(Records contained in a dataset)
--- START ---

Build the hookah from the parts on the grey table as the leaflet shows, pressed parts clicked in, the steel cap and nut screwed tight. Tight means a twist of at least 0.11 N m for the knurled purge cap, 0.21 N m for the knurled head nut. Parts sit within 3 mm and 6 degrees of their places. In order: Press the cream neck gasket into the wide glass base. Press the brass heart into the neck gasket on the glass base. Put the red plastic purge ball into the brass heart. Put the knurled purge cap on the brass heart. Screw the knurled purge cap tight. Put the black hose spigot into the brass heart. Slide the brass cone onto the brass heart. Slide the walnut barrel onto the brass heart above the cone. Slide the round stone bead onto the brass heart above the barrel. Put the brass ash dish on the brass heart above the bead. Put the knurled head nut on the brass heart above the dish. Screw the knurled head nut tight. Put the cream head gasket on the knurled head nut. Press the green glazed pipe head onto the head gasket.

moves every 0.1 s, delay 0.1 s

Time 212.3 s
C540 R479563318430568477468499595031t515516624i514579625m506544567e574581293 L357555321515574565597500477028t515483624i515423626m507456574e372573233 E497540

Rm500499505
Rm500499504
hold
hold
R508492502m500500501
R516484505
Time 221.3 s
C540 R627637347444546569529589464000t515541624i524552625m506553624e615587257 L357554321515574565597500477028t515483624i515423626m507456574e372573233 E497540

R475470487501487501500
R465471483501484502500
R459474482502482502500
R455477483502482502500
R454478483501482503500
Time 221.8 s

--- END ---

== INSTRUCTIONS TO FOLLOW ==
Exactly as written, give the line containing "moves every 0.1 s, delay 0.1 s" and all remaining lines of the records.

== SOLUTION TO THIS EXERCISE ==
moves every 0.1 s, delay 0.1 s

Time 212.3 s
C540 R479563318430568477468499595031t515516624i514579625m506544567e574581293 L357555321515574565597500477028t515483624i515423626m507456574e372573233 E497540

Rm500499505
Rm500499504
hold
hold
R508492502m500500501
R516484505
Time 221.3 s
C540 R627637347444546569529589464000t515541624i524552625m506553624e615587257 L357554321515574565597500477028t515483624i515423626m507456574e372573233 E497540

R475470487501487501500
R465471483501484502500
R459474482502482502500
R455477483502482502500
R454478483501482503500
Time 221.8 s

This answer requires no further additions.